Como explica el analista Ryan Lee, de Bitget, el oro no suele igualar el crecimiento de las acciones en el corto plazo, pero puede servir de seguro frente a la devaluación de la moneda, la incerteza política y la volatilidad de las políticas públicas.
Pero, ¿de dónde sale esa creencia? Greenspan no formuló su tesis en la era de los ordenadores; nació y se afianzó en la idea de que el oro es escaso, durable, uniforme y fácilmente divisible.
Si alguien intenta sustituir un sistema respaldado en oro por otros activos, podría asumir riesgos desproporcionados: imprimir dinero, prestar contra activos que no son tangibles y arriesgar la confianza en la economía.
Esa visión conservadora fue un eje de su ideario cuando la #economía funcionaba con reglas simples y menos intervención.
Greenspan advirtió sobre una burbuja de valoraciones elevadas que podría estallar y provocar una recesión parecida a la que vivió Japón en la década de los noventa
En su momento más conocido, Greenspan advirtió sobre una burbuja de valoraciones elevadas que podría estallar y provocar una recesión parecida a la que vivió Japón en la década de los noventa.
Los años siguientes mostraron que, aunque la economía siguió creciendo durante mucho tiempo, el mundo cambió: apareció una fase de innovación disruptiva, las empresas tecnológicas crecieron a ritmos febriles y, de fondo, siguió la preocupación por la inflación.
Muchos ven en esa dinámica un terreno fértil para el argumento a favor del oro como protección frente a la devaluación monetaria, aunque otros señalan que las acciones han seguido liderando el rendimiento a largo plazo.
Pero la historia de Greenspan también tiene grietas.
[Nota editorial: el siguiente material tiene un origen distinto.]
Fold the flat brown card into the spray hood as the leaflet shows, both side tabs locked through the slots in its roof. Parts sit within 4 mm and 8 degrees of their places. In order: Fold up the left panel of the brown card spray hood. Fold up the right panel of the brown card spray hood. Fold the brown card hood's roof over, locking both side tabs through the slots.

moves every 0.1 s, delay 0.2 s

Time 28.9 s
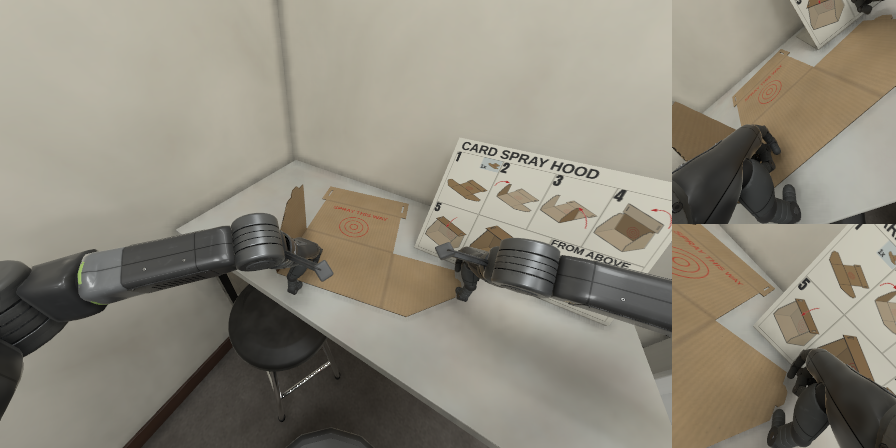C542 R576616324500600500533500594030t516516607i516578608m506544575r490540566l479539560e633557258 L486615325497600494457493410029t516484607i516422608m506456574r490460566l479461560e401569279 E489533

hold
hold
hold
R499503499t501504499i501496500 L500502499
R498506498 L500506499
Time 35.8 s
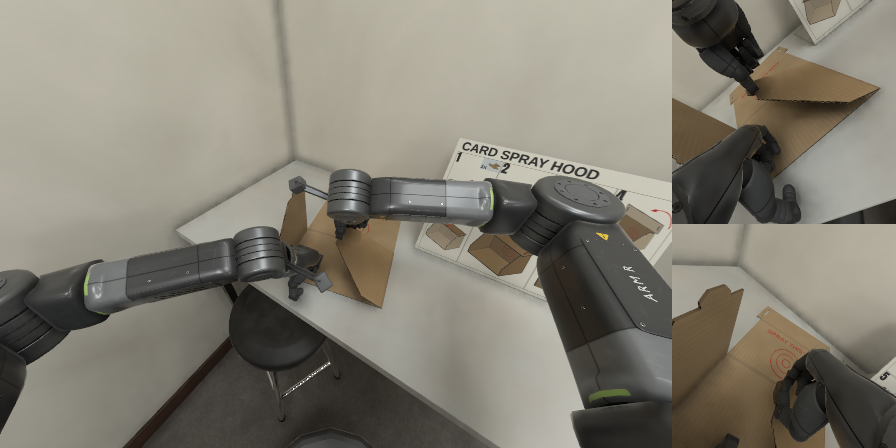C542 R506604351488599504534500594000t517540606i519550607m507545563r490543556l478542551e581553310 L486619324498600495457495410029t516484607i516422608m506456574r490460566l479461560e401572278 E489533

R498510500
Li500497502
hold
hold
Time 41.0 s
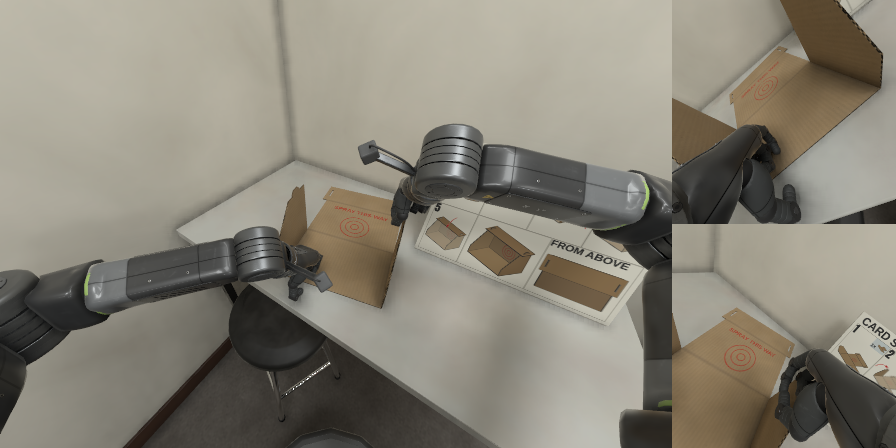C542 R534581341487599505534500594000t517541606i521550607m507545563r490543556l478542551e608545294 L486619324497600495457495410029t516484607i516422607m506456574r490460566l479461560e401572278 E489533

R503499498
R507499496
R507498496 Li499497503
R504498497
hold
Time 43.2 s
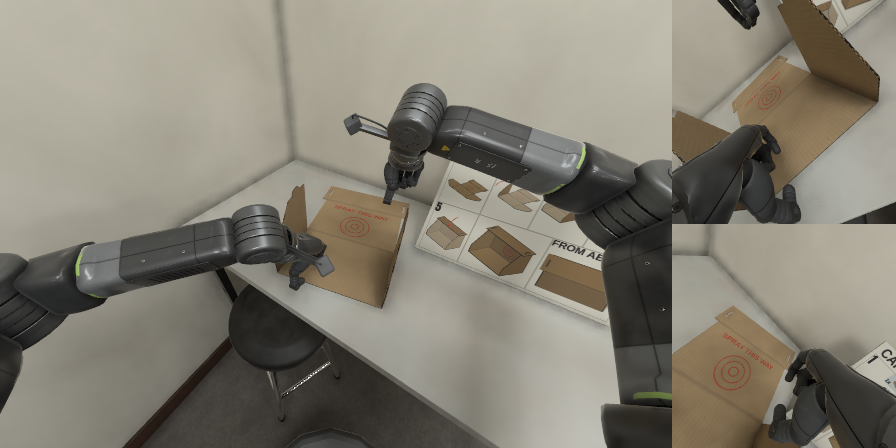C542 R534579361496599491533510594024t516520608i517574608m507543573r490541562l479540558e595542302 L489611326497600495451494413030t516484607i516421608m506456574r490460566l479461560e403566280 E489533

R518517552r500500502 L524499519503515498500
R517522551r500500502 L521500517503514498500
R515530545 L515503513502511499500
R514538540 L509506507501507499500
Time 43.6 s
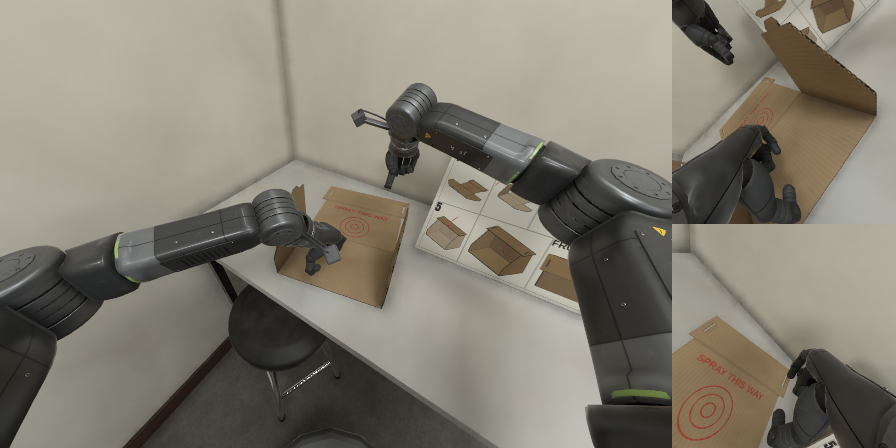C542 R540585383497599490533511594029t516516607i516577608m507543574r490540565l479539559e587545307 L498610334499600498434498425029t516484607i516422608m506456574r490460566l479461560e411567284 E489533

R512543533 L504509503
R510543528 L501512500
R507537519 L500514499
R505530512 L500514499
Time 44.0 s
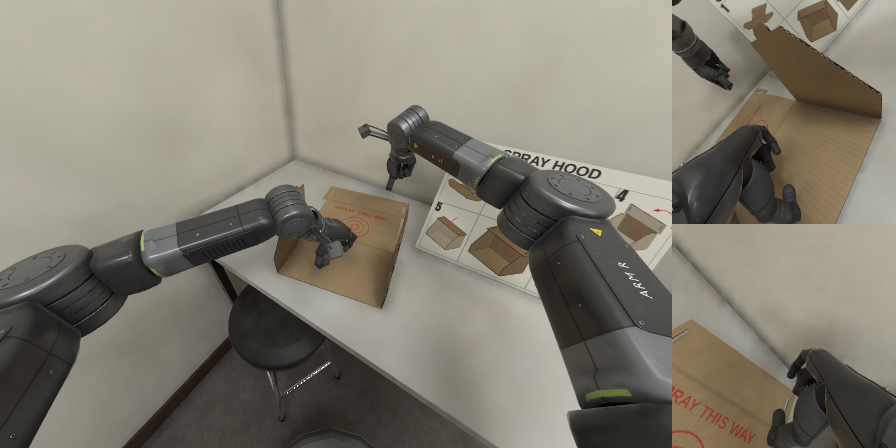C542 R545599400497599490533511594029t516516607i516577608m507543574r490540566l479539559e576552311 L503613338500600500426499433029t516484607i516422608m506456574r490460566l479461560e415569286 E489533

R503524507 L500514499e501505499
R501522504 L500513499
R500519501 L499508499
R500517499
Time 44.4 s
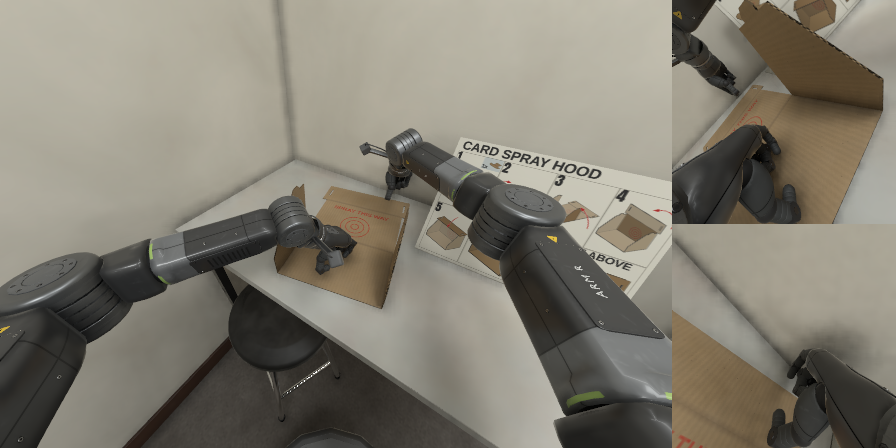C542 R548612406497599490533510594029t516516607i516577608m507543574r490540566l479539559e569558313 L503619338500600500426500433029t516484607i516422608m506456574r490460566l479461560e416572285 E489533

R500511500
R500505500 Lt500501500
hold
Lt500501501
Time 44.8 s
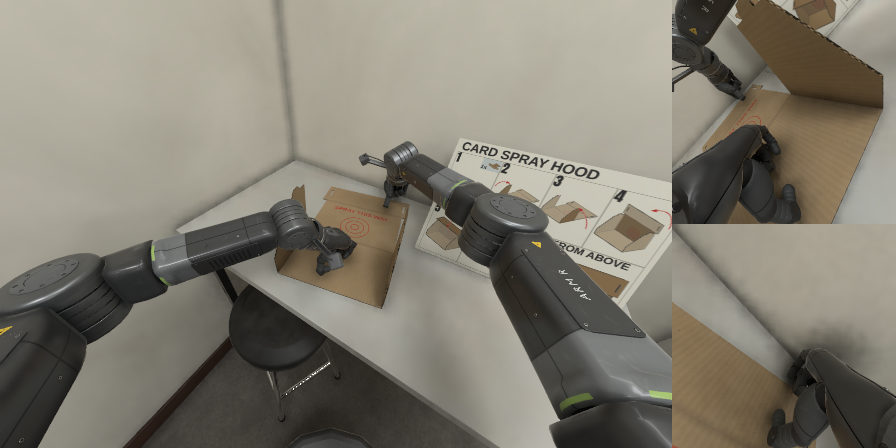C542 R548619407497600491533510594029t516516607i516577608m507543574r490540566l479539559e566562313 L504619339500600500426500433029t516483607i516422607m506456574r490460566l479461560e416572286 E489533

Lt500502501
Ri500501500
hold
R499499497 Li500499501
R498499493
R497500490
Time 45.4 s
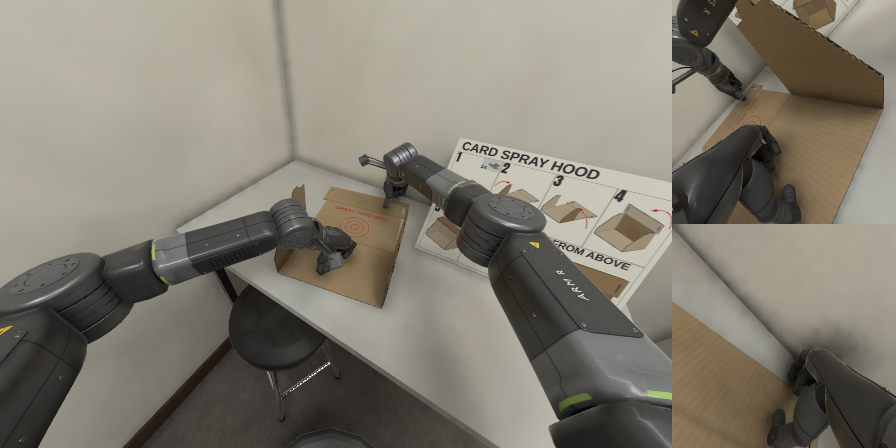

En 2008, ante un comité del Congreso, él mismo reconoció haber razonado mal sobre el laissez-faire: “he encontrado un fallo”. Aceptó que dejar que los mercados se autorregularan no siempre funciona y que, en la práctica, esas decisiones pueden agravar crisis posteriores. Ese episodio resalta una enseñanza clave: incluso quien defiende la libertad de mercado admite que hay límites y que la intervención puede ser necesaria para evitar daños mayores.
El debate sobre si el oro protege frente a la inflación y al gasto público no es nuevo, y no todos comparten la misma confianza. Jeremy Siegel, economista veterano, advierte que el oro tiende a conservar valor, pero no ofrece crecimiento sostenido ni ingresos constantes como las acciones, por lo que no debe verse como sustituto de la renta variable.
Quienes defendían la tesis de Greenspan apuntaron a que, a la larga, los movimientos de deuda y la política monetaria podrían erosionar el poder adquisitivo de las divisas, haciendo del oro un ancla útil.
En la práctica, quien siguió la idea de Greenspan y eligió el oro como refugio podría haber obtenido cierta protección ante shocks, pero habría perdido oportunidades de crecimiento si solo se hubiera agarrado a ese activo.
Hoy, con inflación persistente, deuda elevada y estímulos pandémicos que dejaron huella, la pregunta de si el oro merece un lugar en la cartera vuelve a estar sobre la mesa.
En resumen, la clave no es sólo si Greenspan estaba “en lo cierto” o “equivocado”, sino entender qué parte de su razonamiento llega hasta hoy: la idea de que un activo con características intrínsecas —escasez, durabilidad y capacidad de almacenar valor— puede equilibrar un portafolio ante la desequilibrio monetario.
Esa es la clase de concepto que continúa alimentando el debate entre quienes buscan una #inversión más segura frente a la deuda y la volatilidad, y quienes confían en que, a largo plazo, las acciones siguen siendo el motor del crecimiento económico.